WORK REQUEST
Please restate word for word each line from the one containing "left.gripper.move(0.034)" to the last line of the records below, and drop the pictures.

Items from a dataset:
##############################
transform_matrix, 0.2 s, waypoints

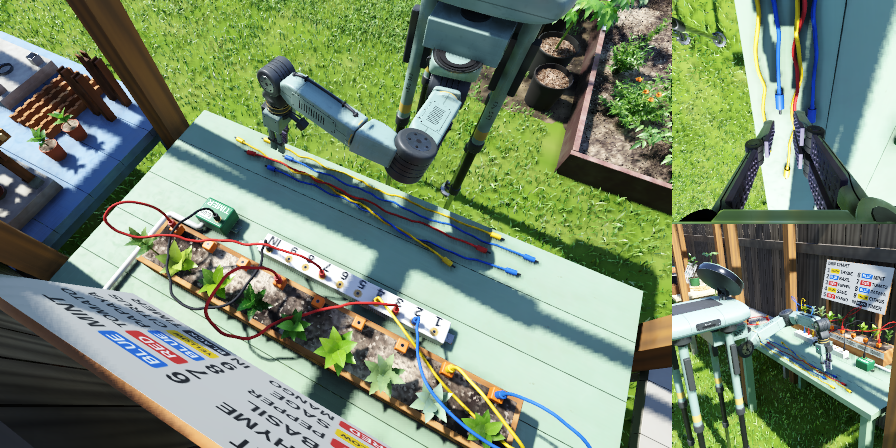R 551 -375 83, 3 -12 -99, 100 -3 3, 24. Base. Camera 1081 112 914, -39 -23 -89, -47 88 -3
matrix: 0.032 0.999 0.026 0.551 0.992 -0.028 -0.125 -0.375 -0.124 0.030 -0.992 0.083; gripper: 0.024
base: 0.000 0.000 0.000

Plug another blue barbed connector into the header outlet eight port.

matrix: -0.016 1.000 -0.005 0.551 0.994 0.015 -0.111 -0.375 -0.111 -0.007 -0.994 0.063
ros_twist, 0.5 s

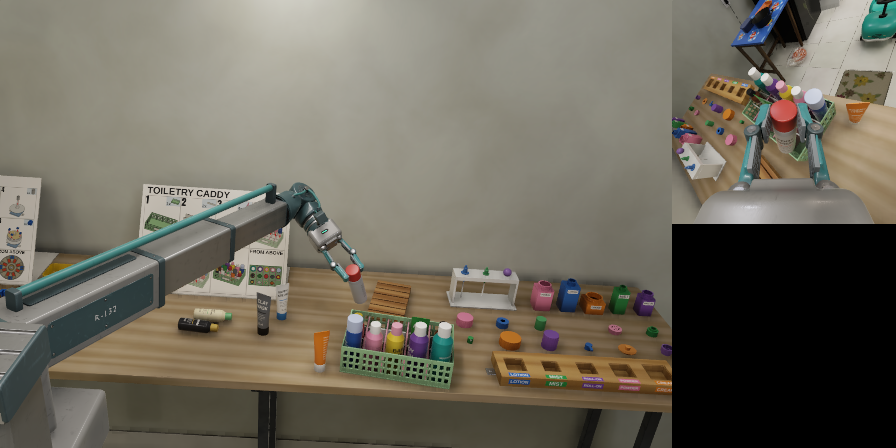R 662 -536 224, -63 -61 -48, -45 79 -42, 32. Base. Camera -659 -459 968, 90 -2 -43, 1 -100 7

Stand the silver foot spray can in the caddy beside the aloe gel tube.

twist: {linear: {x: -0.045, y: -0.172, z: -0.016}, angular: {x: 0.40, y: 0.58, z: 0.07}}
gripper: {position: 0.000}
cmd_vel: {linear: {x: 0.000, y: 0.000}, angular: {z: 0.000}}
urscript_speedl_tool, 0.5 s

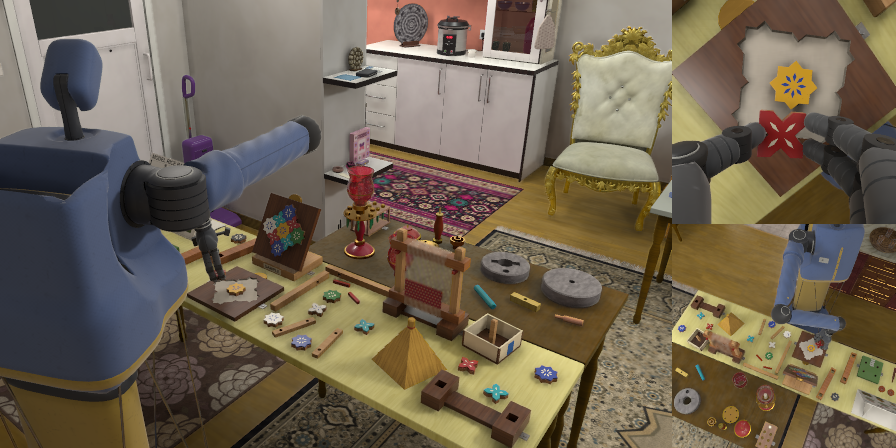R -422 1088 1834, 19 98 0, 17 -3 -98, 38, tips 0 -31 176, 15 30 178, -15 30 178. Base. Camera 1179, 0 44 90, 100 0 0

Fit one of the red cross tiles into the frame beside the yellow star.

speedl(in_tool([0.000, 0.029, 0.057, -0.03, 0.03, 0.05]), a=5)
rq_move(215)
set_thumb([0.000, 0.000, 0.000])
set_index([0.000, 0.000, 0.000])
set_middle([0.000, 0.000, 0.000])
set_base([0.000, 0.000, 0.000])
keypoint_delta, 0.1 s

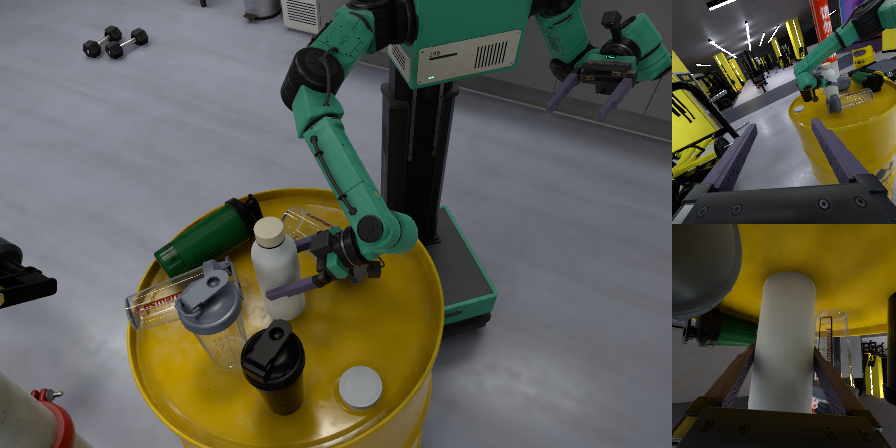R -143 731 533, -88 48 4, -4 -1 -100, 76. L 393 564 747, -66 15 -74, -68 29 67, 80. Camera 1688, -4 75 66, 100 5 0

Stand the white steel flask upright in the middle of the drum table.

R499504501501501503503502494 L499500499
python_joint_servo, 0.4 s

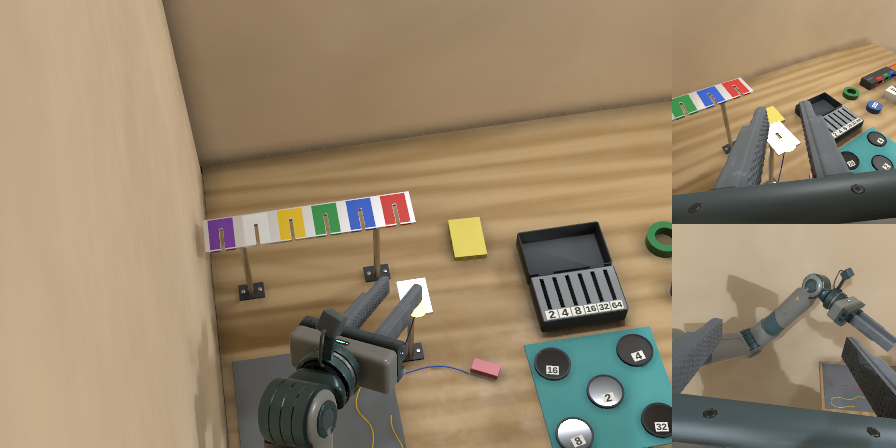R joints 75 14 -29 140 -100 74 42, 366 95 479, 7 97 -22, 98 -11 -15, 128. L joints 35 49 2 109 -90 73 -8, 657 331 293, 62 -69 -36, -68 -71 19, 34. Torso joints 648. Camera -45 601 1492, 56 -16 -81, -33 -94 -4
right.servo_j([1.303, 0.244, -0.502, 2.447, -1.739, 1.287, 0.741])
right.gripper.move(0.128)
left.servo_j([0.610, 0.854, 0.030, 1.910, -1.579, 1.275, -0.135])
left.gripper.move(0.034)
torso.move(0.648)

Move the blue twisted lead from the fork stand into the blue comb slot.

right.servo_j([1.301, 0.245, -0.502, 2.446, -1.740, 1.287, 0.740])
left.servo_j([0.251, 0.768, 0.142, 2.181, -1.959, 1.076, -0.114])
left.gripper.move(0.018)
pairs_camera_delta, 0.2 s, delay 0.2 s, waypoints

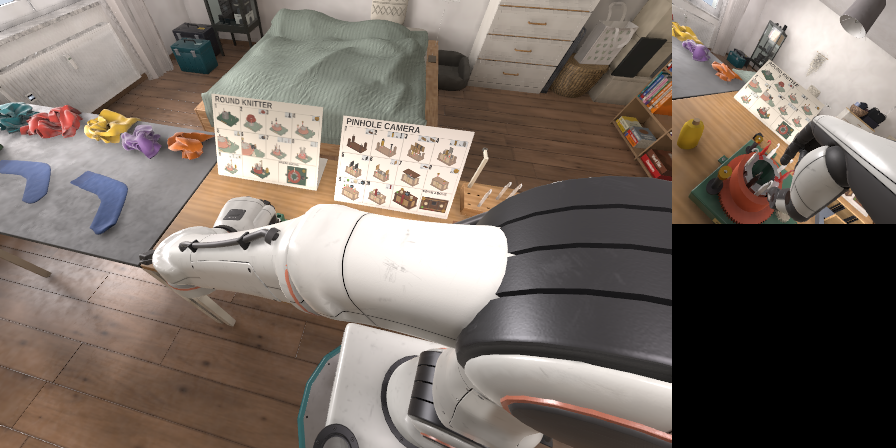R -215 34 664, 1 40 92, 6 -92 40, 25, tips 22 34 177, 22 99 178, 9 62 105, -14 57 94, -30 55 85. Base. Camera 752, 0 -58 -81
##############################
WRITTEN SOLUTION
left.gripper.move(0.034)
torso.move(0.648)

Move the blue twisted lead from the fork stand into the blue comb slot.

right.servo_j([1.301, 0.245, -0.502, 2.446, -1.740, 1.287, 0.740])
left.servo_j([0.251, 0.768, 0.142, 2.181, -1.959, 1.076, -0.114])
left.gripper.move(0.018)
pairs_camera_delta, 0.2 s, delay 0.2 s, waypoints

R -215 34 664, 1 40 92, 6 -92 40, 25, tips 22 34 177, 22 99 178, 9 62 105, -14 57 94, -30 55 85. Base. Camera 752, 0 -58 -81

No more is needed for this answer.